Step 3: Research, research, research
You can’t build a brand without understanding the landscape you operate in.
Through surveys, interviews and the use of a YouGov poll, we gathered the insights of over 900 educators – some of whom were part of our network, but the majority not currently working with either predecessor organisation.
The research gave us encouraging news about awareness, perceptions and understanding of both Ambition School Leadership and Institute for Teaching, both relatively new brands in the education sector, as well as how we compared to others. This helped us with some early decisions to retain some elements of our predecessor brands, such as the mission-focused word ‘Ambition’ in our name, and the colour yellow, which we heard many in the sector were associating with our organisation.
Crucially, our research also told us what our target audience wanted from a national provider of professional development. After all, the merger of Institute for Teaching and Ambition School Leadership was a response to the demand we heard from the education sector for joined-up development pathways for educators at all levels – from teachers right up to CEOs of multiple schools.
We therefore wanted our research to test our strategic aims as a new organisation and guide us towards branding decisions that would help meet them; that is, to help us build meaningful partnerships with schools and trusts where our academic rigour would be informed by frontline classroom experience, and for this to support the development of the most effective CPD offer the sector has ever seen.
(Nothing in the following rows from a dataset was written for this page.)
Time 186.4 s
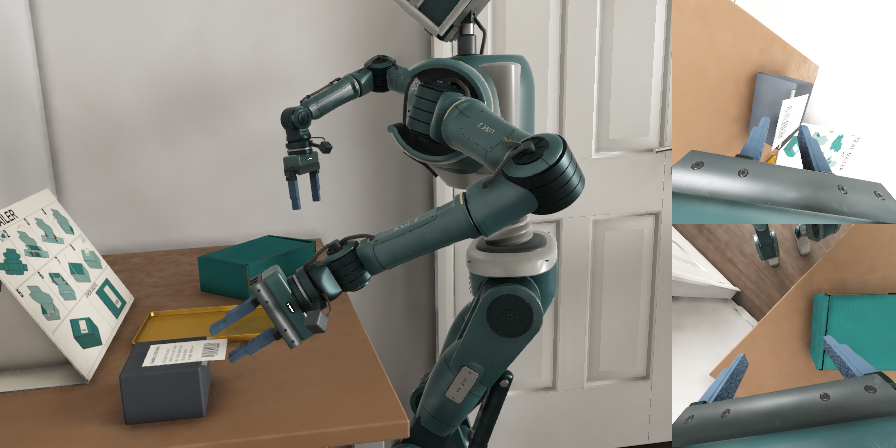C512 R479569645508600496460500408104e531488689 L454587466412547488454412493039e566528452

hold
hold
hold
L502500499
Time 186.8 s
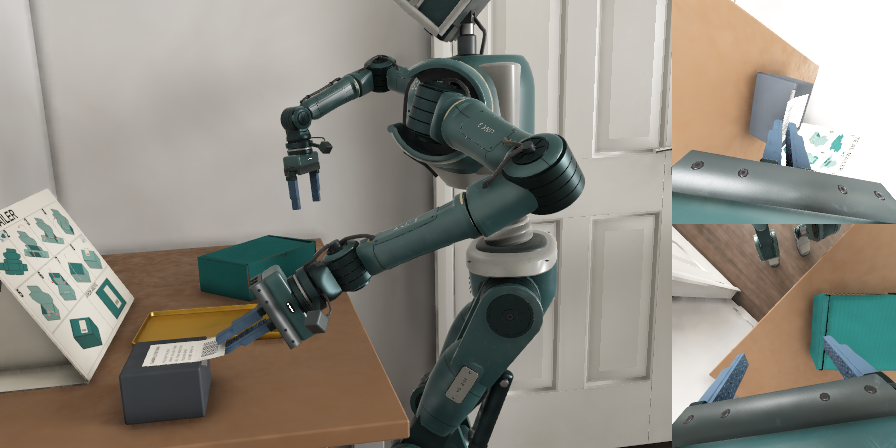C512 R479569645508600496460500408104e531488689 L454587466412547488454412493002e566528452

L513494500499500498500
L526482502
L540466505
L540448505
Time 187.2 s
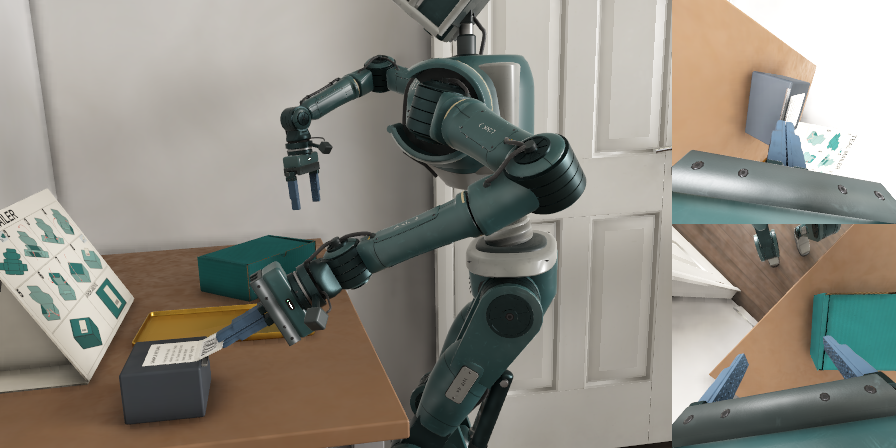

Some recurring themes emerged, including expertise, quality and a clear social purpose so using detailed interviews we created a hierarchy of brand characteristics that we needed any new identity to convey. This became our central reference point for any and all ideas, whether for our name, our visual identity or our tone of voice, and also proved to be an essential tool in helping our colleagues to understand the decisions we’d made.
Step 4: Use evidence wisely
Our research told us that our partners wanted an organisation with academic rigour, clear social purpose and classroom connection.
We used this insight to inform our name, our visual identity and the tone and language we use in our key messages before testing various concepts that we felt fit the bill.
But did we use all our research to the letter? No. My advice is to remember that the research is there to guide you, but shouldn’t be used in crude terms. If we’d have gone with the bare numbers we’d have a different name and an anodyne visual identity. But we balanced these with our own audience knowledge to make decisions on what we needed to listen to and what we could disregard.
Step 5: Share your work with the world – and be proud!
When you are developing a brand in-house, it becomes something of a labour of love. Putting it out into the world for comment and critique can feel oddly personal.
That paid off when we shared our brand with our exec team. Their confidence in us (and more importantly, our process) gave us the courage to share our work more widely. We started with staff, who immediately connected with the new brand all the more because the work had been led by their colleagues.
In March we finally pulled back the curtain and introduced our brand to the world.
Post-launch we had an immediate spike in interest across social media, our website and in the media, which we’ve sustained with a 436% increase in twitter impressions, 135% increase in engagement rates and 260% increase in retweets. We’ve also had an increase of 85% in our website visitor numbers and 140% increase in new visitors.
We also saw a sharp increase in sector media coverage and though we dropped in Google rankings initially – an expected consequence of our change in name. We’ve jumped back up in a matter of weeks.
For now, I can say without hesitation that deciding rebrand in-house was the right choice for the organisation, a personal career highlight and a hugely rewarding project for a team that lives and breathes Ambition Institute’s aim to keep getting better.